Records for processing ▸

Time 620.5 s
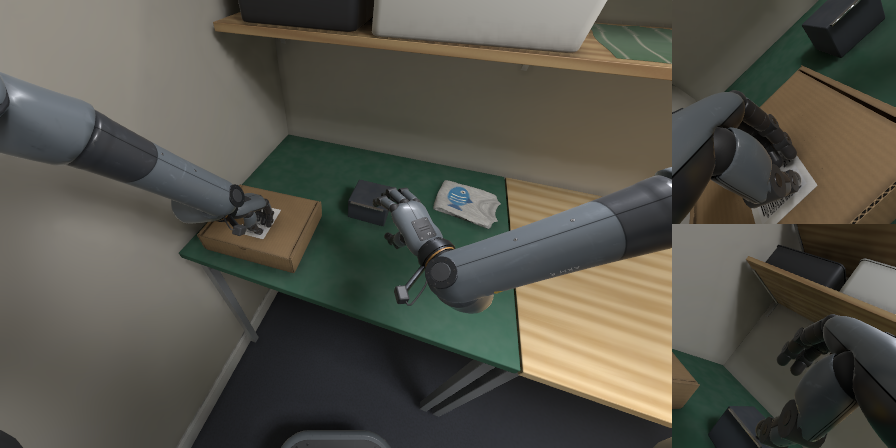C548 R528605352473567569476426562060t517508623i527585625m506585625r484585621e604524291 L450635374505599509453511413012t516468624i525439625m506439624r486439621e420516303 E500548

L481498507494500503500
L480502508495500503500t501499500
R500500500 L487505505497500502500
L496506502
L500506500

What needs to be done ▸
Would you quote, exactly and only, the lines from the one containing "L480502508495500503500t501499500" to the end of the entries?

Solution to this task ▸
L480502508495500503500t501499500
R500500500 L487505505497500502500
L496506502
L500506500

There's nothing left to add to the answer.